Conservationists aren’t asking for the resort to go dark, necessarily, but to minimize the impact of its lights on native seabirds.
The burden is on the violator of the Endangered Species Act to propose mitigation measures. These might include dimming outdoor lights, angling the lights in a new direction that helps shield glare or encouraging hotel guests to close their window blinds when they have their room lights on at night.
The hotel might also pay to fence in a Hawaiian petrel nesting colony to help protect the seabirds from falling prey to predators.
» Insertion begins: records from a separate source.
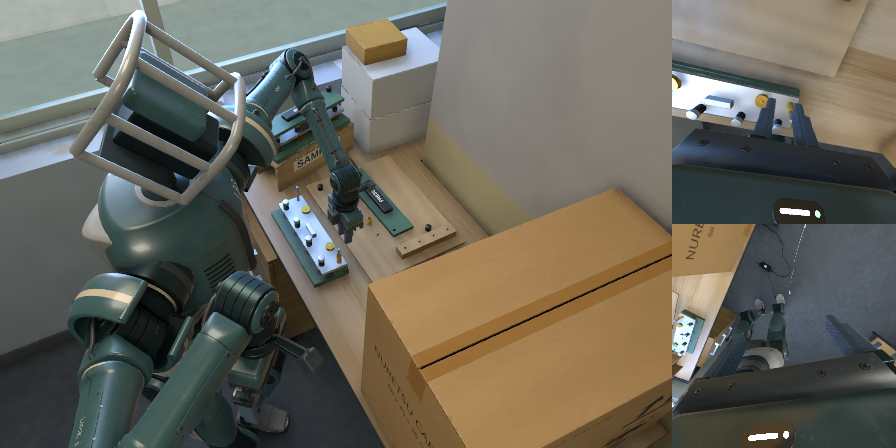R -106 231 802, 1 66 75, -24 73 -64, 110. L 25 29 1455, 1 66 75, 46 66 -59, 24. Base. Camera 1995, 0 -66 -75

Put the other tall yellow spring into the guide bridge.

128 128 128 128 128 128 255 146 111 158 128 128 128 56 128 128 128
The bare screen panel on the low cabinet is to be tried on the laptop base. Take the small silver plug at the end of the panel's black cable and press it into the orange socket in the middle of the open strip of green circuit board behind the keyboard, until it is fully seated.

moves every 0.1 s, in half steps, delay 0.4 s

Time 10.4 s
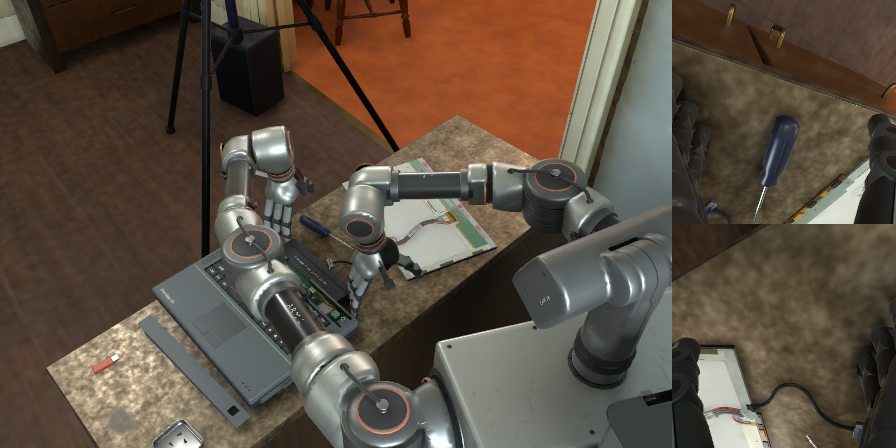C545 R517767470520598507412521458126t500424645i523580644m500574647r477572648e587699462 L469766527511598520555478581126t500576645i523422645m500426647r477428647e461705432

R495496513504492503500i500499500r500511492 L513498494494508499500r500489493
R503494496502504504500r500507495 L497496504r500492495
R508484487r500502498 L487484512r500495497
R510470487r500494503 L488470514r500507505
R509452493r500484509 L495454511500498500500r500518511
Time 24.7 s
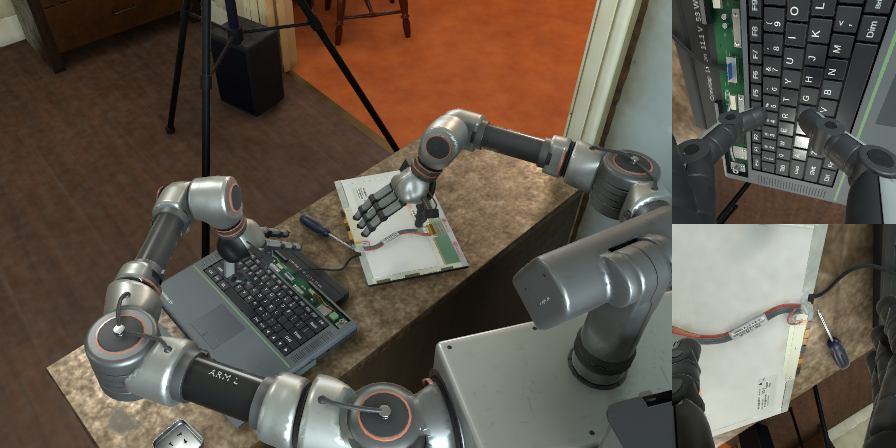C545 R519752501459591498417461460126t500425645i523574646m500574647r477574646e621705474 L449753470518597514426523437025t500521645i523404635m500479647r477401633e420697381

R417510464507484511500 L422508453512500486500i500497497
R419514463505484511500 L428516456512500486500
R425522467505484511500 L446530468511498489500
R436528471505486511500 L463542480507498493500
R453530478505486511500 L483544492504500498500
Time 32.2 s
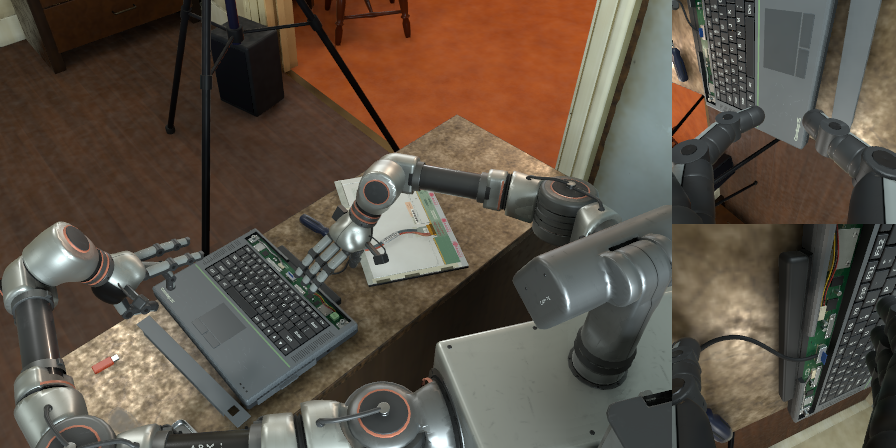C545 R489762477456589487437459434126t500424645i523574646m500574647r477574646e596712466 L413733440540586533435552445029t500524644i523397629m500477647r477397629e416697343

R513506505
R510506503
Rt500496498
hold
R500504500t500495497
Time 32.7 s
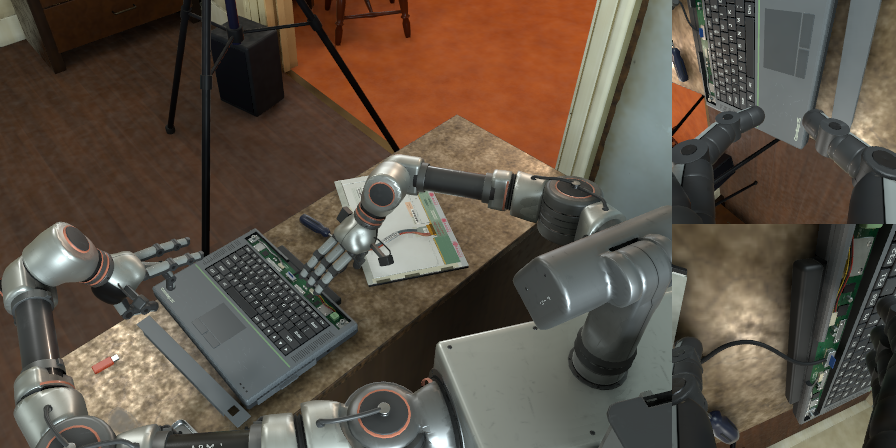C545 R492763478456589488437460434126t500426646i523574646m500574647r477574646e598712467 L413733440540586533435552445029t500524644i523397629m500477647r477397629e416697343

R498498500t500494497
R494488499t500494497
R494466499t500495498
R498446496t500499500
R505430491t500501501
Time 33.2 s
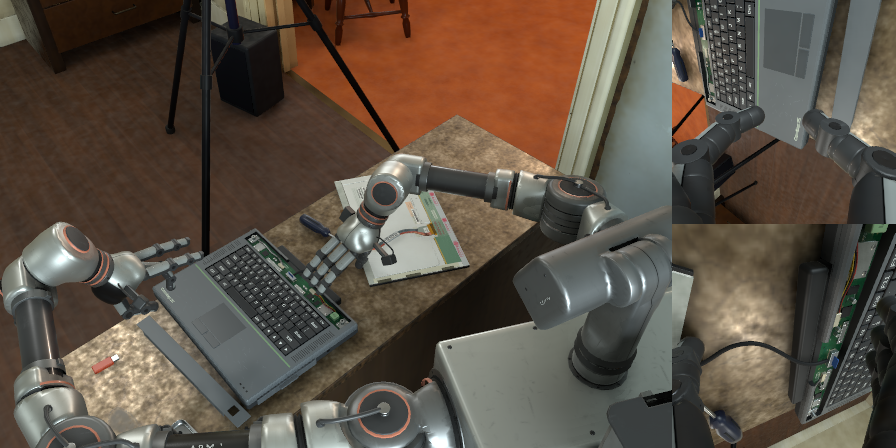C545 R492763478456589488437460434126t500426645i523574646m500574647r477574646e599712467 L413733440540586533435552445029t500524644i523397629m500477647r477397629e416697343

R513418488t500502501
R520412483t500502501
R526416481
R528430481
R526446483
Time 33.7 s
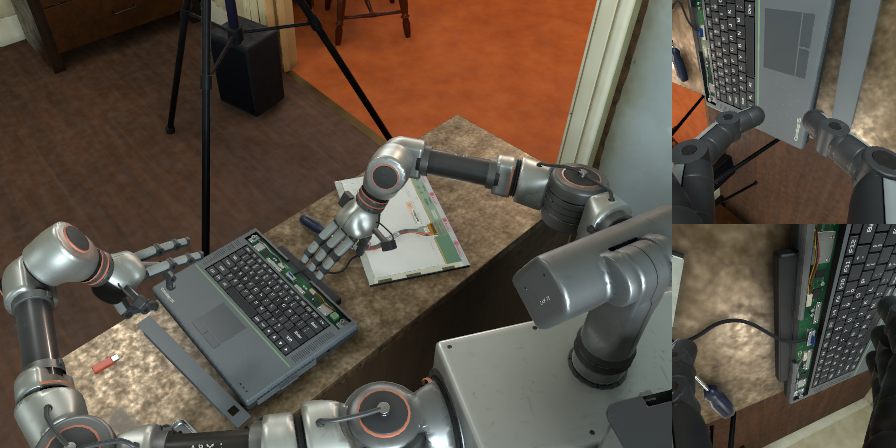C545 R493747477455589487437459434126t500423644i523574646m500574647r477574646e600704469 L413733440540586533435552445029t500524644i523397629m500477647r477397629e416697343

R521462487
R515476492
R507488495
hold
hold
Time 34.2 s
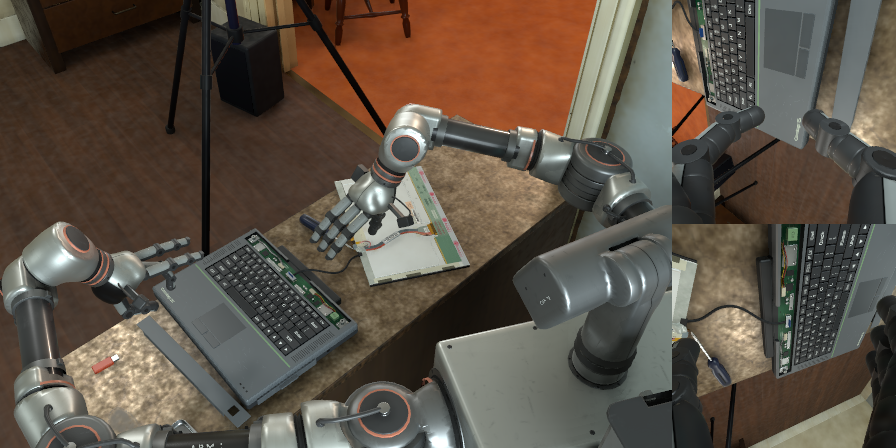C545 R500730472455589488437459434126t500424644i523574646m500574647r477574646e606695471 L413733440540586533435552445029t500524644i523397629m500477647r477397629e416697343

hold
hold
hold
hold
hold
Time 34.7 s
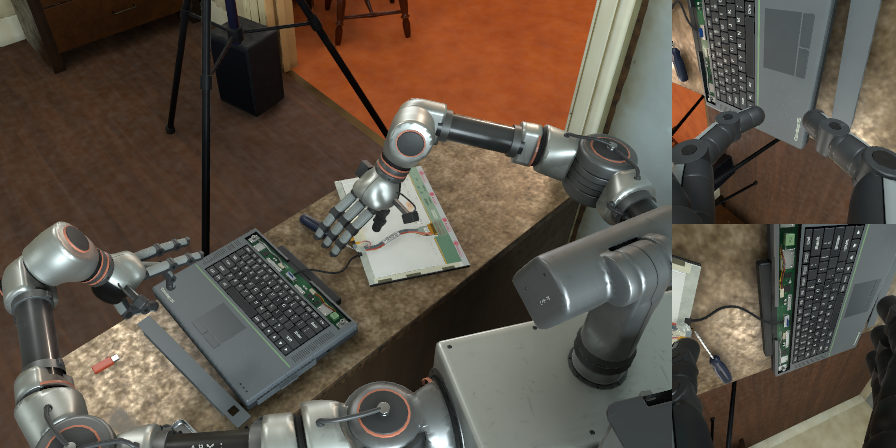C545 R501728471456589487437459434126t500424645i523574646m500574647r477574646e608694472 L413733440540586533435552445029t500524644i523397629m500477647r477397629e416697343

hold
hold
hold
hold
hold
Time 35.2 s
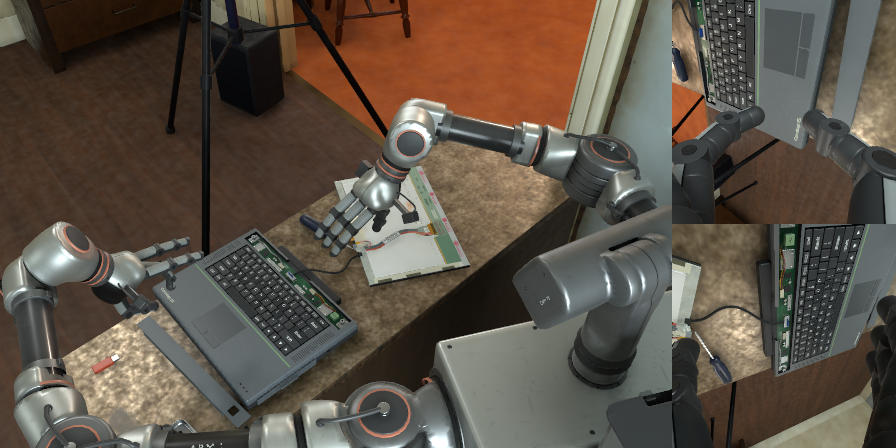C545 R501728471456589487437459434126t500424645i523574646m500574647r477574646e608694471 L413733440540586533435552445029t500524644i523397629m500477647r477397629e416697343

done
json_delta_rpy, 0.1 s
Hawaii’s largest petrel breeding colony is located on Haleakala crater.
A spokesperson from Grand Wailea said in a prepared statement that the resort is committed to protecting native and endangered species and will respond to the notice of intent to “correct any misunderstandings.”
Jay Penniman, director of the Maui Nui Seabird Project, said his group rescued 15 downed Hawaiian petrels from the Grand Wailea Resort’s 40-acre property between 1989 and 2020.
In some cases, he said, disoriented Hawaiian petrels have been found on upper-story hotel room lanais.
At least 52 wedge-tailed shearwaters, a more common native seabird that is not protected by the Endangered Species Act, have also been downed by the hotel’s bright lights during the same period, according to Penniman.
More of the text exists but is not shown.